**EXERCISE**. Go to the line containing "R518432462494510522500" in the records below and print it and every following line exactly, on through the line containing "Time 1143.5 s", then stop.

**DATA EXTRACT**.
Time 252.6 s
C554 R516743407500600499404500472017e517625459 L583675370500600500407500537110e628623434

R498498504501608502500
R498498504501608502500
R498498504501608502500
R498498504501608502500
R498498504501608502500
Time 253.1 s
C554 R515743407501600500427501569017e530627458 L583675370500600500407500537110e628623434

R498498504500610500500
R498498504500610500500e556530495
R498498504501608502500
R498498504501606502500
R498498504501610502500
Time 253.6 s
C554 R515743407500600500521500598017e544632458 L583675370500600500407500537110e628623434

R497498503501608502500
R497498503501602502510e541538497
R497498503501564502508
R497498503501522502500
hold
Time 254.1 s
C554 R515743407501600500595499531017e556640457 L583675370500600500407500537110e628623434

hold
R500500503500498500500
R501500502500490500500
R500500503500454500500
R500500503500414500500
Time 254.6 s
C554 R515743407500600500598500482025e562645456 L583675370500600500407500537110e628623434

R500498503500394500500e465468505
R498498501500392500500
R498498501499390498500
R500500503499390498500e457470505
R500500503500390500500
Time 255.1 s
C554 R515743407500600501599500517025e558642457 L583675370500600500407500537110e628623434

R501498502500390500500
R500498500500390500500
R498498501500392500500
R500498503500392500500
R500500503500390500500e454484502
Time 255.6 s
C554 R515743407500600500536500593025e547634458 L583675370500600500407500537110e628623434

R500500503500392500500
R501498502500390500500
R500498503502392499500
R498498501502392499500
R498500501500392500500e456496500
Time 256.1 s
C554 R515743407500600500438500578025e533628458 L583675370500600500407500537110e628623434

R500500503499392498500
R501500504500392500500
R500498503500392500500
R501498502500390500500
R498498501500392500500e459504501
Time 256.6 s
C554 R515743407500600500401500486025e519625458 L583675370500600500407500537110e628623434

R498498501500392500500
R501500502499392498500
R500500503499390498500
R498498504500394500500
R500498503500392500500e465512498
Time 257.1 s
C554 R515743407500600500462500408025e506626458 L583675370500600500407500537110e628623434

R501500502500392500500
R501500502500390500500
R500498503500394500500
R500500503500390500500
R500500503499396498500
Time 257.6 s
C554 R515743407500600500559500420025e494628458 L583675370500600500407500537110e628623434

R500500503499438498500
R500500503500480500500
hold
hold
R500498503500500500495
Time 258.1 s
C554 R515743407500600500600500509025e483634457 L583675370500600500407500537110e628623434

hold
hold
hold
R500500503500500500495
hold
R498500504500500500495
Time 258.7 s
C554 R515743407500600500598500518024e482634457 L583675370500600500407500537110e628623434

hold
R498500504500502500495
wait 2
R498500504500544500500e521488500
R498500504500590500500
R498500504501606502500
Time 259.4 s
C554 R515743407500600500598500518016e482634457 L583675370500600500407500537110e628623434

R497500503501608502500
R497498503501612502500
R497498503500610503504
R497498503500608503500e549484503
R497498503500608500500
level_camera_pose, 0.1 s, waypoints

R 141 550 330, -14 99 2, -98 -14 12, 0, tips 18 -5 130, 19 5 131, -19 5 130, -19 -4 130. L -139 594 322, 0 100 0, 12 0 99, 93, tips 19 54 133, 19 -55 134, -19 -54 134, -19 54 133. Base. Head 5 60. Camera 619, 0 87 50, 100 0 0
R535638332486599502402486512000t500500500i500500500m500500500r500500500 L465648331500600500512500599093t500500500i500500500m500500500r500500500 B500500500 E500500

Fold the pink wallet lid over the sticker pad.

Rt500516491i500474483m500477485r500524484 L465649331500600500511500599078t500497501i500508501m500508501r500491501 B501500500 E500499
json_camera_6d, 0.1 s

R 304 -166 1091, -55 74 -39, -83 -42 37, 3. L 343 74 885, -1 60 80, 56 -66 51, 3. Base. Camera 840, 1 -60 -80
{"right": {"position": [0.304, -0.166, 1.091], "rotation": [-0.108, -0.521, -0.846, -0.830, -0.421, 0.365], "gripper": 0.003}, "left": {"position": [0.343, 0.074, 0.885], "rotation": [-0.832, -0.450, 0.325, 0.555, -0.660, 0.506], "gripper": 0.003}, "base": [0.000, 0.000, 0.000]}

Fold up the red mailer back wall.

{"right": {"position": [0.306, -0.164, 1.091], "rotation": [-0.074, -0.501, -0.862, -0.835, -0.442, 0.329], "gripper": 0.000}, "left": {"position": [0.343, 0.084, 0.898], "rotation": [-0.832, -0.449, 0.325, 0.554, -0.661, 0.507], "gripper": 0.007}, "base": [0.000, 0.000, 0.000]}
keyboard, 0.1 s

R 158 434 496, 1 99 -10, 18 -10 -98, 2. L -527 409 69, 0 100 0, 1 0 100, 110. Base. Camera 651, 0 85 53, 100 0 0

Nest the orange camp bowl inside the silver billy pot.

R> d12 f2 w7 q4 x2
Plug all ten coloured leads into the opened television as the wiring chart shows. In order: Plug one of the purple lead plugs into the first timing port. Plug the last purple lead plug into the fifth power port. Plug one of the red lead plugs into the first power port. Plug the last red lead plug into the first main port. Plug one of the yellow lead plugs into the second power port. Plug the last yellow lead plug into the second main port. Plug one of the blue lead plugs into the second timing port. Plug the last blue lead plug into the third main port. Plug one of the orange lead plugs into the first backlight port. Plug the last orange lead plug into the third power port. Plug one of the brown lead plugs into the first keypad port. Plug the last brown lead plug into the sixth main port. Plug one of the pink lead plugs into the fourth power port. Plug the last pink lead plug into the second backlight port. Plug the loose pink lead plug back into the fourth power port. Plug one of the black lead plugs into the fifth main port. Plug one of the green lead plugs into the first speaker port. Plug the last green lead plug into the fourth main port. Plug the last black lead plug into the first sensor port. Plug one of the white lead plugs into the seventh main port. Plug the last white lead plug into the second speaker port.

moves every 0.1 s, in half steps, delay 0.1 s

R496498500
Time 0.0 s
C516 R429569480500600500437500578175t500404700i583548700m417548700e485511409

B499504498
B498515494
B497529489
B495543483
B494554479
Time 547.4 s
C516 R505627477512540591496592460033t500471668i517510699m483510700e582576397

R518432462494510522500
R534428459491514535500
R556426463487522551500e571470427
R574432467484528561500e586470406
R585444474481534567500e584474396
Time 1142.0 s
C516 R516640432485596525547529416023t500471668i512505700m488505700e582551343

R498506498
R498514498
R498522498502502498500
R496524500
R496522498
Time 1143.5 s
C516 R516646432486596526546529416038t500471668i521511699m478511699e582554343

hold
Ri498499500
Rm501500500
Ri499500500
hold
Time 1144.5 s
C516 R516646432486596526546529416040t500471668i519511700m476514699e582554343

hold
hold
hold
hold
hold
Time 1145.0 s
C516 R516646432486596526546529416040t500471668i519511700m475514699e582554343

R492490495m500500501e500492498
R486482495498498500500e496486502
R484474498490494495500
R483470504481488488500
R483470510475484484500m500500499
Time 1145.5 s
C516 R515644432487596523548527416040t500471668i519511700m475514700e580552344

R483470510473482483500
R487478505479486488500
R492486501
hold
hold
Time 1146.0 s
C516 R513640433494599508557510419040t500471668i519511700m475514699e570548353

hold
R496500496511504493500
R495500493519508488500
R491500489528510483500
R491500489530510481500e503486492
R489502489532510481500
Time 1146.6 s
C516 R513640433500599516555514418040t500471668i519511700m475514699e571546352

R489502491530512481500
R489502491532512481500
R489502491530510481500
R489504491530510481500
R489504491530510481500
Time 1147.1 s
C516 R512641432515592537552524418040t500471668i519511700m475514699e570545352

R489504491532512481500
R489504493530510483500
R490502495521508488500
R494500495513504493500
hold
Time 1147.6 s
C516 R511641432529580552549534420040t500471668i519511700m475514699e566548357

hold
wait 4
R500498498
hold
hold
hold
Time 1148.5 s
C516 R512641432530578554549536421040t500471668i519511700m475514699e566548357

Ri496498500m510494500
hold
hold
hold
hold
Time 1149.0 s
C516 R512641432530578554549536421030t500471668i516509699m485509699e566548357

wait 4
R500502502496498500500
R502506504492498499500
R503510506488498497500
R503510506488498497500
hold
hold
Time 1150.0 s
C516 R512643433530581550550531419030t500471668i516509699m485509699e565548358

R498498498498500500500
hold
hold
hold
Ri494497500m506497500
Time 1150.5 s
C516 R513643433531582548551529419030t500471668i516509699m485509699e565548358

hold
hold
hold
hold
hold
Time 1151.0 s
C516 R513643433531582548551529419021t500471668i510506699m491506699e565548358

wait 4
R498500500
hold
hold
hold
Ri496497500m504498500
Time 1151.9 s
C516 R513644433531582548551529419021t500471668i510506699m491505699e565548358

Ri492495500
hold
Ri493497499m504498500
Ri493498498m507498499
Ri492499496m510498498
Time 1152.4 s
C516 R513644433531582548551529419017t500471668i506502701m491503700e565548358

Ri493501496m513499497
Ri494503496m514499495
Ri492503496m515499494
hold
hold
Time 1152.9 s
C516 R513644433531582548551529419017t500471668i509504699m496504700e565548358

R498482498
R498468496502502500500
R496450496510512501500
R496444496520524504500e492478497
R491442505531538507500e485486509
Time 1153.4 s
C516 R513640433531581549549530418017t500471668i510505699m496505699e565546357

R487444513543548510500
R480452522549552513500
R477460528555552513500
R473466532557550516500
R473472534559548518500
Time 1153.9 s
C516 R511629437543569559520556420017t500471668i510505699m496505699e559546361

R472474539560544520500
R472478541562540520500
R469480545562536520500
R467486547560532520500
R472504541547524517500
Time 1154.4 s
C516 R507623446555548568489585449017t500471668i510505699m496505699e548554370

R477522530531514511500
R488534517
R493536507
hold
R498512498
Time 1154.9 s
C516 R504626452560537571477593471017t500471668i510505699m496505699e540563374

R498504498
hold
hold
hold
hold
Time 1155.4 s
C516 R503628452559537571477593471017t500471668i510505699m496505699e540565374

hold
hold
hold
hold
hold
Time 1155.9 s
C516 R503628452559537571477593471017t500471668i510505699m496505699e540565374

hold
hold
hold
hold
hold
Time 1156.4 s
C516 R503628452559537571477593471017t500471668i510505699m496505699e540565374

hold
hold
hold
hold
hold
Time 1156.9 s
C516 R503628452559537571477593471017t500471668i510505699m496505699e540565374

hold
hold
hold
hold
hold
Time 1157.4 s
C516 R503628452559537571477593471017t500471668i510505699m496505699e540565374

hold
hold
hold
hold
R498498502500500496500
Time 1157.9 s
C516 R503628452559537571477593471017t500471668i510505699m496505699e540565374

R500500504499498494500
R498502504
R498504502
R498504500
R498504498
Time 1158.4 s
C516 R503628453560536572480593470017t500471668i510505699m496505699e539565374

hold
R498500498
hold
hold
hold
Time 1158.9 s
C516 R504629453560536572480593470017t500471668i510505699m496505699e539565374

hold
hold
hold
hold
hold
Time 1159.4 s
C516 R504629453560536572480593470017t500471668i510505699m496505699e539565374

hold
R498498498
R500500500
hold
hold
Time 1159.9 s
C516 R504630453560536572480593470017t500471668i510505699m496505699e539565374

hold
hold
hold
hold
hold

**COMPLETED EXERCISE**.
R518432462494510522500
R534428459491514535500
R556426463487522551500e571470427
R574432467484528561500e586470406
R585444474481534567500e584474396
Time 1142.0 s
C516 R516640432485596525547529416023t500471668i512505700m488505700e582551343

R498506498
R498514498
R498522498502502498500
R496524500
R496522498
Time 1143.5 s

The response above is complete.